When unspecified, the base is usually assumed to be square.

If the base is a regular polygon and the apex is above the center of the polygon, an n-gonal pyramid will have Cnv symmetry.

If all edges of a pyramid (or any convex polyhedron) are tangent to a sphere so that the average position of the tangential points are at the center of the sphere, then the pyramid is said to be canonical, and it forms half of the dual polyhedron of a cube.

Pyramids are a subclass of the prismatoids.

## Pyramids with regular polygon faces

The trigonal or triangular pyramid with all equilateral triangles faces becomes the regular tetrahedron, one of the Platonic solids. A lower symmetry case of the triangular pyramid is C3v which has an equilateral triangle base, and 3 identical isosceles triangle sides. The square and pentagonal pyramids can also be composed of regular convex polygons, in which case they are Johnson solids.

### Star pyramids

Pyramids with regular star polygon bases are called star pyramids.[1] For example, the pentagrammic pyramid has a pentagram base and 5 intersecting triangle sides.

## Volume

The volume of a pyramid (also any cone) is $\scriptstyle{V=} \tfrac{1}{3}\scriptstyle{bh}$ where b is the area of the base and h the height from the base to the apex. This works for any polygon, regular or non-regular, and any location of the apex, provided that h is measured as the perpendicular distance from the plane which contains the base. In 499 AD Aryabhata, a mathematician-astronomer from the classical age of Indian mathematics and Indian astronomy, used this method in the Aryabhatiya (section 2.6).

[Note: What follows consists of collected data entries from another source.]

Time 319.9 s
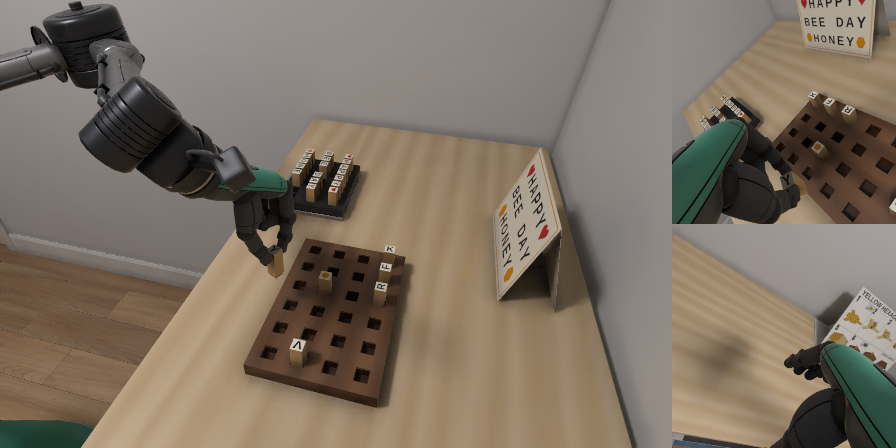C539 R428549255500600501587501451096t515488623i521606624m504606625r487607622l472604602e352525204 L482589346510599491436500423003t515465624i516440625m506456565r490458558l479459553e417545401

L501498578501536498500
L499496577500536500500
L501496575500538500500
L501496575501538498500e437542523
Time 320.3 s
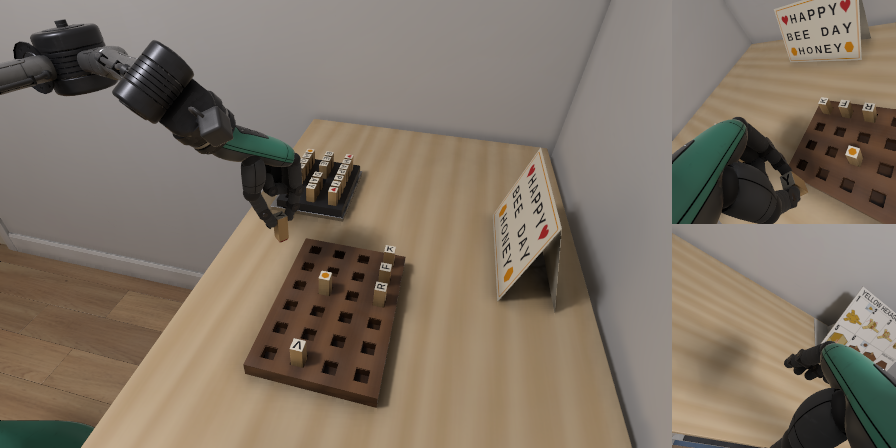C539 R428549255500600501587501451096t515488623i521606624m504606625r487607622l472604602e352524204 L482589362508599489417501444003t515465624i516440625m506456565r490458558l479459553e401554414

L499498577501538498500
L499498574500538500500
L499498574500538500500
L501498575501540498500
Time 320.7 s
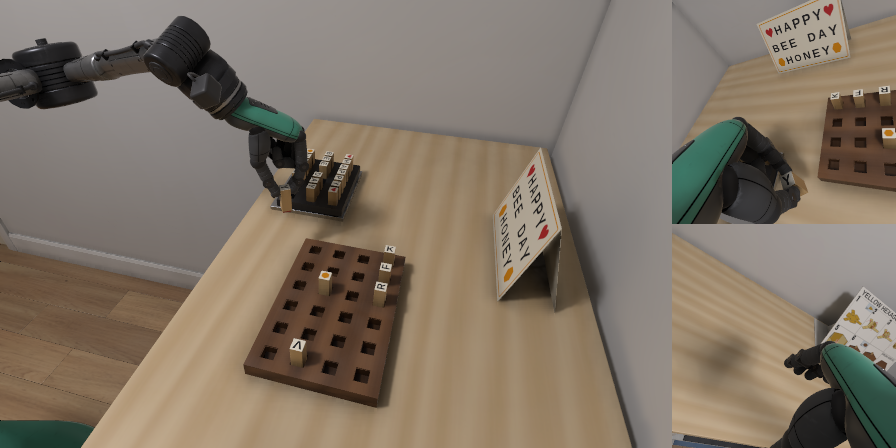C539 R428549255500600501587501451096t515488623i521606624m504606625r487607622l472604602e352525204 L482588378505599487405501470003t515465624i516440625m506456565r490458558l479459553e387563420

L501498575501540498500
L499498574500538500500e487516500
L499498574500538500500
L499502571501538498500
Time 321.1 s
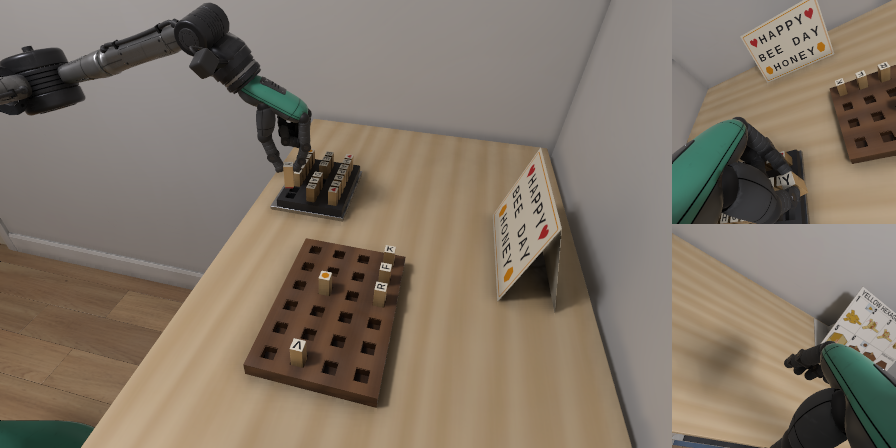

The formula can be formally proved using calculus: By similarity, the linear dimensions of a cross section parallel to the base increase linearly from the apex to the base. The scaling factor (proportionality factor) is $\scriptstyle{1 -} \tfrac{y}{h}$, or $\scriptstyle\tfrac{h - y}{h}$, where h is the height and y is the perpendicular distance from the plane of the base to the cross-section. Since the area of any cross section is proportional to the square of the shape's scaling factor, the area of a cross section at height y is b×$\tfrac{(h - y)^2}{h^2}$, or since both b and h are constants $\tfrac{b}{h^2}$$\scriptstyle (h - y)^2$. The volume is given by the integral

$\frac{b}{h^2} \int_0^h (h-y)^2 \, dy = \frac{-b}{3h^2} (h-y)^3 \bigg|_0^h = \tfrac{1}{3}bh.$

The same equation, $\scriptstyle{V=} \tfrac{1}{3}\scriptstyle{bh}$, also holds for cones with any base. This can be proven by an argument similar to the one above; see volume of a cone.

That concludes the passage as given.